During the quarter, AEMO commenced the operation of two major market reforms in the NEM, Five-Minute Settlement (5MS) and Wholesale Demand Response (WDR) on 1 October and 24 October, respectively. 

An early observable impact of 5MS has been the effective cessation of dispatch prices regularly falling to the market price floor of -$1,000/MWh following a very high price dispatch interval. Previously, loads and generators had a strong financial incentive to rebid after a price spike early in a 30-minute trading interval due to the effect of the spike on the 30-minute average settlement price.

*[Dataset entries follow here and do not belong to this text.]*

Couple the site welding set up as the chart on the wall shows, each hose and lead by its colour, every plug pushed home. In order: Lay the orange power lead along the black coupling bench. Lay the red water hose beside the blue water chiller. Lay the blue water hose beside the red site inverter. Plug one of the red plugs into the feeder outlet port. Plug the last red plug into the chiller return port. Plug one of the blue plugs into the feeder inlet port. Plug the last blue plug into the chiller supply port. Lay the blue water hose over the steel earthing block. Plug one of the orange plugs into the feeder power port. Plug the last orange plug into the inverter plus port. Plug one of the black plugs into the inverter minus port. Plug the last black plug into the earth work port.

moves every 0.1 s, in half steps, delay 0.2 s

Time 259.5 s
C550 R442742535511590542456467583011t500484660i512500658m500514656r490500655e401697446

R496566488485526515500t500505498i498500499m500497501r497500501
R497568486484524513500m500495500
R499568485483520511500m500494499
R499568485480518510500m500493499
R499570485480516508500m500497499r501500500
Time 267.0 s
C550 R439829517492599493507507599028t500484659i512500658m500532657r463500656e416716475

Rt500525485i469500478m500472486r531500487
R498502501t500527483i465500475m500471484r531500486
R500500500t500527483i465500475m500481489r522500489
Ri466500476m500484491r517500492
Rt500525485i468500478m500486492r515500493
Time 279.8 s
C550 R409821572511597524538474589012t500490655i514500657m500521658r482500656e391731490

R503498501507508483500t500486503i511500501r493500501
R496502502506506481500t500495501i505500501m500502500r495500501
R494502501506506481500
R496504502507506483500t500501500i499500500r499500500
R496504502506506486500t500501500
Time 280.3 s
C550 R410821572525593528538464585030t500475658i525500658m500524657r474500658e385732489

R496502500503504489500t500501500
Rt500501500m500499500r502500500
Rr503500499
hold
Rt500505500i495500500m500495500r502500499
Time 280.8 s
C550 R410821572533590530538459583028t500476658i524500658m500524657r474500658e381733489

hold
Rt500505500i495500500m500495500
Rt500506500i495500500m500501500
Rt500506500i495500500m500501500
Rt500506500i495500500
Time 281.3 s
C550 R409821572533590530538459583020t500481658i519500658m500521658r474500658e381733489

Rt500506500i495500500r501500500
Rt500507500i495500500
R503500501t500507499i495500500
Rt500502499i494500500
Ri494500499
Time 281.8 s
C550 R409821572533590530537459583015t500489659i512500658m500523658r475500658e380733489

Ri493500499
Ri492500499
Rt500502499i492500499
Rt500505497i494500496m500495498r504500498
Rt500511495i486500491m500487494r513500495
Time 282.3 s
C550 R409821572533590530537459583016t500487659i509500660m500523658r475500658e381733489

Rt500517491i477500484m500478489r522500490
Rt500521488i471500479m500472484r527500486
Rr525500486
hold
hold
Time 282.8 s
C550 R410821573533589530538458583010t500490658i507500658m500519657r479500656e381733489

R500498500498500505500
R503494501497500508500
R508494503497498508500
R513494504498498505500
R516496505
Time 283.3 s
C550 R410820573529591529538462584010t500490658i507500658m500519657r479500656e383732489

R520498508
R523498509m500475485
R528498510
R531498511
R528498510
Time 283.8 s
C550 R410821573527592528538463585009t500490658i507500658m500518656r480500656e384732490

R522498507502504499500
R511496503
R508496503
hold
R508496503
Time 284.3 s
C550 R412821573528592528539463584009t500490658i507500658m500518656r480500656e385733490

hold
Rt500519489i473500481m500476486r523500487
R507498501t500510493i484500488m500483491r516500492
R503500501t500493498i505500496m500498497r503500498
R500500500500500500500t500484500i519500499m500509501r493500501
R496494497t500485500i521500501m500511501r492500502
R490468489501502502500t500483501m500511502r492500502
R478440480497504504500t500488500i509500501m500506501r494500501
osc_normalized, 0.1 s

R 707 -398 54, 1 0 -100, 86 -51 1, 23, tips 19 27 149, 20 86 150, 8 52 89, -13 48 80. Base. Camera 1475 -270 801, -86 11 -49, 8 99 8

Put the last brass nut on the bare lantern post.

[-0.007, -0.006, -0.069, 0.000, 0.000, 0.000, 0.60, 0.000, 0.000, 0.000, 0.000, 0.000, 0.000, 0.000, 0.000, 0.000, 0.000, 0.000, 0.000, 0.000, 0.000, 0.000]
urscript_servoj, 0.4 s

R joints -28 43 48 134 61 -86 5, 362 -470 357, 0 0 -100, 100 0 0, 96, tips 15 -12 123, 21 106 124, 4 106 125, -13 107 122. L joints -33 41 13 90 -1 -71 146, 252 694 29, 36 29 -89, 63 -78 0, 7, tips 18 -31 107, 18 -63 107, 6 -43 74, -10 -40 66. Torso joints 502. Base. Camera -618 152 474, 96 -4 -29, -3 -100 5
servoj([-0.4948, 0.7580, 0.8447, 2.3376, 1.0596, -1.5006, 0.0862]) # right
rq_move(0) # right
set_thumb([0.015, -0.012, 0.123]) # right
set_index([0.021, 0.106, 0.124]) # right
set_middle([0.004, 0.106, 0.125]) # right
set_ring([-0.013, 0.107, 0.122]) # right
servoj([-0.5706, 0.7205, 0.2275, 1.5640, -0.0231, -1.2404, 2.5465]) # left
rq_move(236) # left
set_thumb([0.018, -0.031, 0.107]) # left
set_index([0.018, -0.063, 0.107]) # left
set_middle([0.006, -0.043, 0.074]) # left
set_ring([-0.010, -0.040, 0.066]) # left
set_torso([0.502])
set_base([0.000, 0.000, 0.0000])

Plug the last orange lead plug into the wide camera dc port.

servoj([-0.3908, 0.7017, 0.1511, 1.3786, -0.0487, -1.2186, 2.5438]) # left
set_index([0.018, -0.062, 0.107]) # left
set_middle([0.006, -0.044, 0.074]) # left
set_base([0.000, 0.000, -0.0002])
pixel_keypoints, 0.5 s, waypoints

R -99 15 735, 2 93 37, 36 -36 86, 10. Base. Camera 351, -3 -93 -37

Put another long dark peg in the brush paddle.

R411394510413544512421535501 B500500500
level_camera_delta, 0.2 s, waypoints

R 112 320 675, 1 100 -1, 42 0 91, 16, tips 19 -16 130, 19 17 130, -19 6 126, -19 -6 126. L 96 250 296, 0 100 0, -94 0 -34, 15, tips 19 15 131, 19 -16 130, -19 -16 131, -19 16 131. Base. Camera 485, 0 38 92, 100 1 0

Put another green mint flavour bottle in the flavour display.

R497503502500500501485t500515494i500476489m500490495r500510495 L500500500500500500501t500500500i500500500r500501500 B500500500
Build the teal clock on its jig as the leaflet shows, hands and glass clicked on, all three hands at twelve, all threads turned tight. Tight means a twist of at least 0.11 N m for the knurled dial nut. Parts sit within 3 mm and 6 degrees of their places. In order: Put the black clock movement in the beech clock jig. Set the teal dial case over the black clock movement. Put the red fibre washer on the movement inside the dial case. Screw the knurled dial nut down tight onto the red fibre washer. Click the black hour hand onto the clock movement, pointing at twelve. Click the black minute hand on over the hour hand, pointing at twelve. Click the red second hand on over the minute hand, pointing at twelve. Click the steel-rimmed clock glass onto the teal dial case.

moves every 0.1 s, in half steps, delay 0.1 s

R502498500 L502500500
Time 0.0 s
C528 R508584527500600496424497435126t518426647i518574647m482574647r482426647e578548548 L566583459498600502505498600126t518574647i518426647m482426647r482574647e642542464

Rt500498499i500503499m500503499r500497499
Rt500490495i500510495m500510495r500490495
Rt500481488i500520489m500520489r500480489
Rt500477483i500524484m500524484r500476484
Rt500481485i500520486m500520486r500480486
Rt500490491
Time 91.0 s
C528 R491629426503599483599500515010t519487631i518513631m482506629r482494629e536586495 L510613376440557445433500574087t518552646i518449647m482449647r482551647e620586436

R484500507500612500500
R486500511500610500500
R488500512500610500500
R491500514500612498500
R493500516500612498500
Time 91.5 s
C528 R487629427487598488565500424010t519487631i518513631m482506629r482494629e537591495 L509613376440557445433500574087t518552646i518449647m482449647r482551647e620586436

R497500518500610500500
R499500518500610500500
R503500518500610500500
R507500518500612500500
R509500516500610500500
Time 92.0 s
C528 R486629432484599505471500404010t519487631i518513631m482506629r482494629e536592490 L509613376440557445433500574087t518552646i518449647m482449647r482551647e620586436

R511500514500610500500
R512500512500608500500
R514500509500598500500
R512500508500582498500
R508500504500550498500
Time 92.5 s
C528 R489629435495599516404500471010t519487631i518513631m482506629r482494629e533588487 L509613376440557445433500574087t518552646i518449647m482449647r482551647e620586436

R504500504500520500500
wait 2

Under 5MS, this incentive is removed and in most circumstances price spikes have not been followed by price collapses to the floor over the balance of a half hour. 

Following commencement of the WDR mechanism, AEMO registered three WDR units, two in Victoria and one in New South Wales. Although there was no significant market utilisation of WDR during the quarter.  

In late November, the commissioning of the four synchronous condensers in South Australia reduced the required gas generation units for system security purposes from the equivalent of four large units to two, under most operating conditions. Since the update in system strength limit advice, this resulted in a notable reduction in average gas generation output under direction and therefore direction costs. Prior to this, high gas prices and very low daytime electricity prices led to frequent direction of multiple gas units.